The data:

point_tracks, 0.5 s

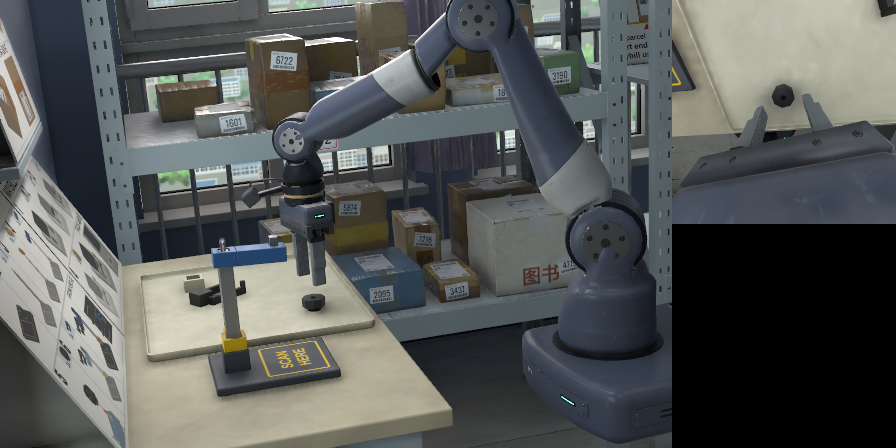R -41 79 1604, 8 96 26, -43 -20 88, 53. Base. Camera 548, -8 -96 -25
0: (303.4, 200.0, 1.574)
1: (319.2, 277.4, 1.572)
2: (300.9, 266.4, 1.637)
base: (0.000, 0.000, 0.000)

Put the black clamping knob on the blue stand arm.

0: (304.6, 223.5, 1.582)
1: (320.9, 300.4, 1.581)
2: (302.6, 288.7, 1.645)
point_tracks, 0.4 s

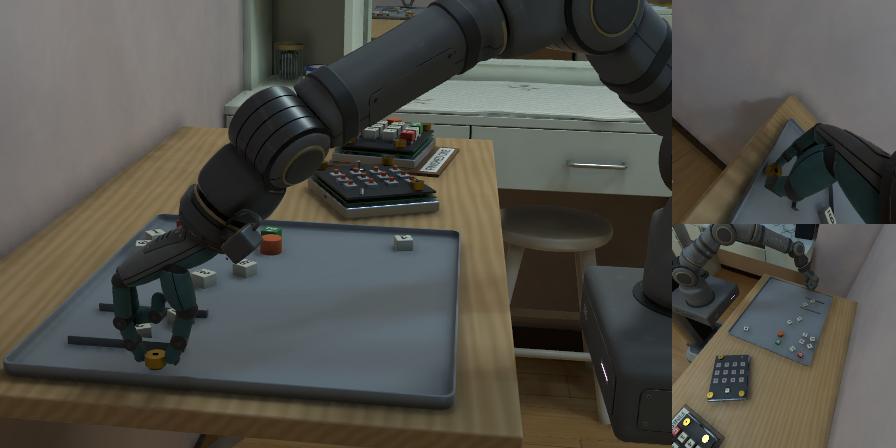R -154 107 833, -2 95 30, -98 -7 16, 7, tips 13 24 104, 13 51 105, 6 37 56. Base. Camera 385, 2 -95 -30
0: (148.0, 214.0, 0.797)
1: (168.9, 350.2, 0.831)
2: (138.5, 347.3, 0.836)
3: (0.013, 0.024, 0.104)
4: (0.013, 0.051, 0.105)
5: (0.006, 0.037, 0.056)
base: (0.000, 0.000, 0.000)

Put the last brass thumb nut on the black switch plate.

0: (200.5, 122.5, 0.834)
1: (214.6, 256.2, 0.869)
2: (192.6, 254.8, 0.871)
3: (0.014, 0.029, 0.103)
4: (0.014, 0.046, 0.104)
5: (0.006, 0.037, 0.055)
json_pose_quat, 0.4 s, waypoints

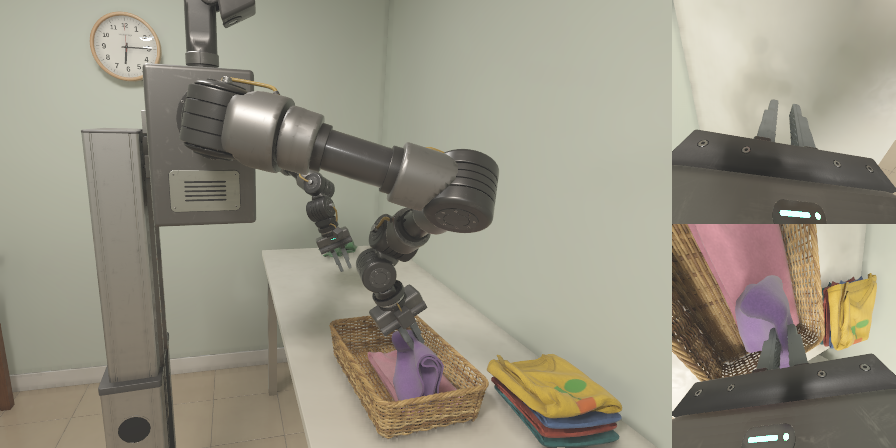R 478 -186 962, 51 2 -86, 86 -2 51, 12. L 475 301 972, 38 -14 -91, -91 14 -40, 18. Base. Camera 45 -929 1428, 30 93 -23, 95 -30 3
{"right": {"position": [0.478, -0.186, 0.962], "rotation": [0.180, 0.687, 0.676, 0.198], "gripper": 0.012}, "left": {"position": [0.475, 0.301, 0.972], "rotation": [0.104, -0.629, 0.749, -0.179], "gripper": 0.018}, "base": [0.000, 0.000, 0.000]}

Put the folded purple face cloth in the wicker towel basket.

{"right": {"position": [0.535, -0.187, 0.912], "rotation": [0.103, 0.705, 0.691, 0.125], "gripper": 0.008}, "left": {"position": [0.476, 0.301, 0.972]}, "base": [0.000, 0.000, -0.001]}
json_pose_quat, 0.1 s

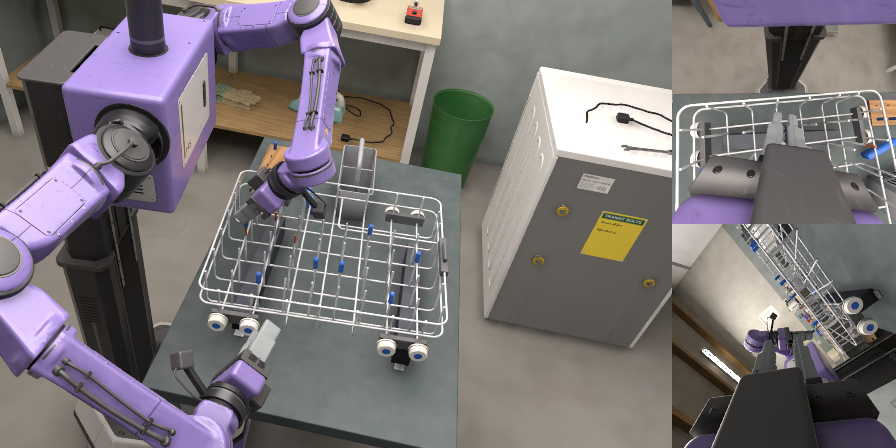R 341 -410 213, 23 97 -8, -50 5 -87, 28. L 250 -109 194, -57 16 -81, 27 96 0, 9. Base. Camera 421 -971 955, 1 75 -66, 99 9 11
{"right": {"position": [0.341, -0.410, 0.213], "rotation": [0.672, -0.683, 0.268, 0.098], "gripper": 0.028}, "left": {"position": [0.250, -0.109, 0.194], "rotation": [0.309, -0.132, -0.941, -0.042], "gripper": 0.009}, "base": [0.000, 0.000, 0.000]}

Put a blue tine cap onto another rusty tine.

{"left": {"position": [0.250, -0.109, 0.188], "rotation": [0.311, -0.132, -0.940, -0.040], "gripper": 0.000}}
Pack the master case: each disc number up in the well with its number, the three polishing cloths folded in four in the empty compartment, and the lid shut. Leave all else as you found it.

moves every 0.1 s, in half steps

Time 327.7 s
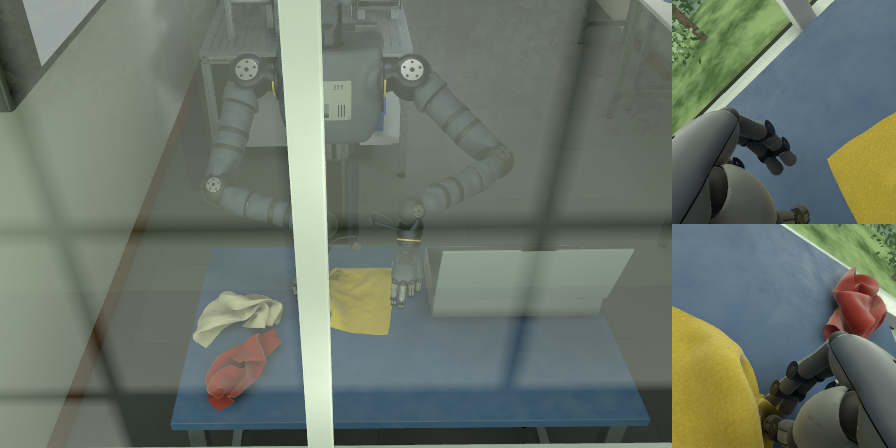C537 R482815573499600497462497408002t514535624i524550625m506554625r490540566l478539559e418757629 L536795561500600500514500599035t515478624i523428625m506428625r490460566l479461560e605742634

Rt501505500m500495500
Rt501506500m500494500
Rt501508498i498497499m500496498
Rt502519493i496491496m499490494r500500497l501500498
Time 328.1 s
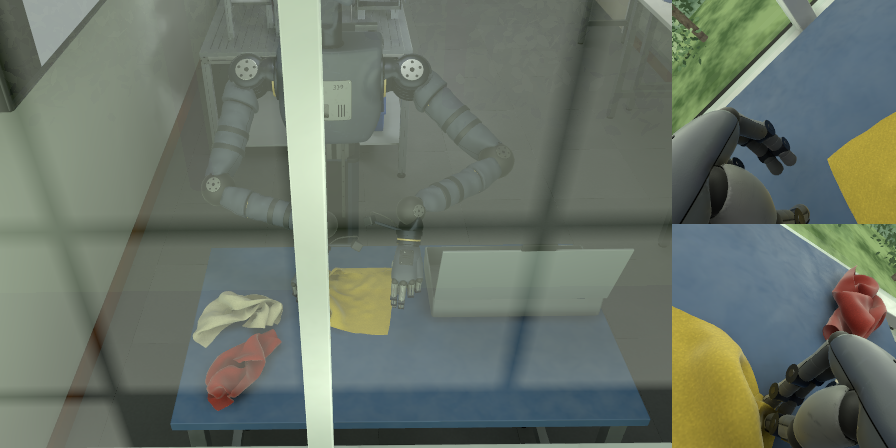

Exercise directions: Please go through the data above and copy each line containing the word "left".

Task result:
{"right": {"position": [0.478, -0.186, 0.962], "rotation": [0.180, 0.687, 0.676, 0.198], "gripper": 0.012}, "left": {"position": [0.475, 0.301, 0.972], "rotation": [0.104, -0.629, 0.749, -0.179], "gripper": 0.018}, "base": [0.000, 0.000, 0.000]}
{"right": {"position": [0.535, -0.187, 0.912], "rotation": [0.103, 0.705, 0.691, 0.125], "gripper": 0.008}, "left": {"position": [0.476, 0.301, 0.972]}, "base": [0.000, 0.000, -0.001]}
{"right": {"position": [0.341, -0.410, 0.213], "rotation": [0.672, -0.683, 0.268, 0.098], "gripper": 0.028}, "left": {"position": [0.250, -0.109, 0.194], "rotation": [0.309, -0.132, -0.941, -0.042], "gripper": 0.009}, "base": [0.000, 0.000, 0.000]}
{"left": {"position": [0.250, -0.109, 0.188], "rotation": [0.311, -0.132, -0.940, -0.040], "gripper": 0.000}}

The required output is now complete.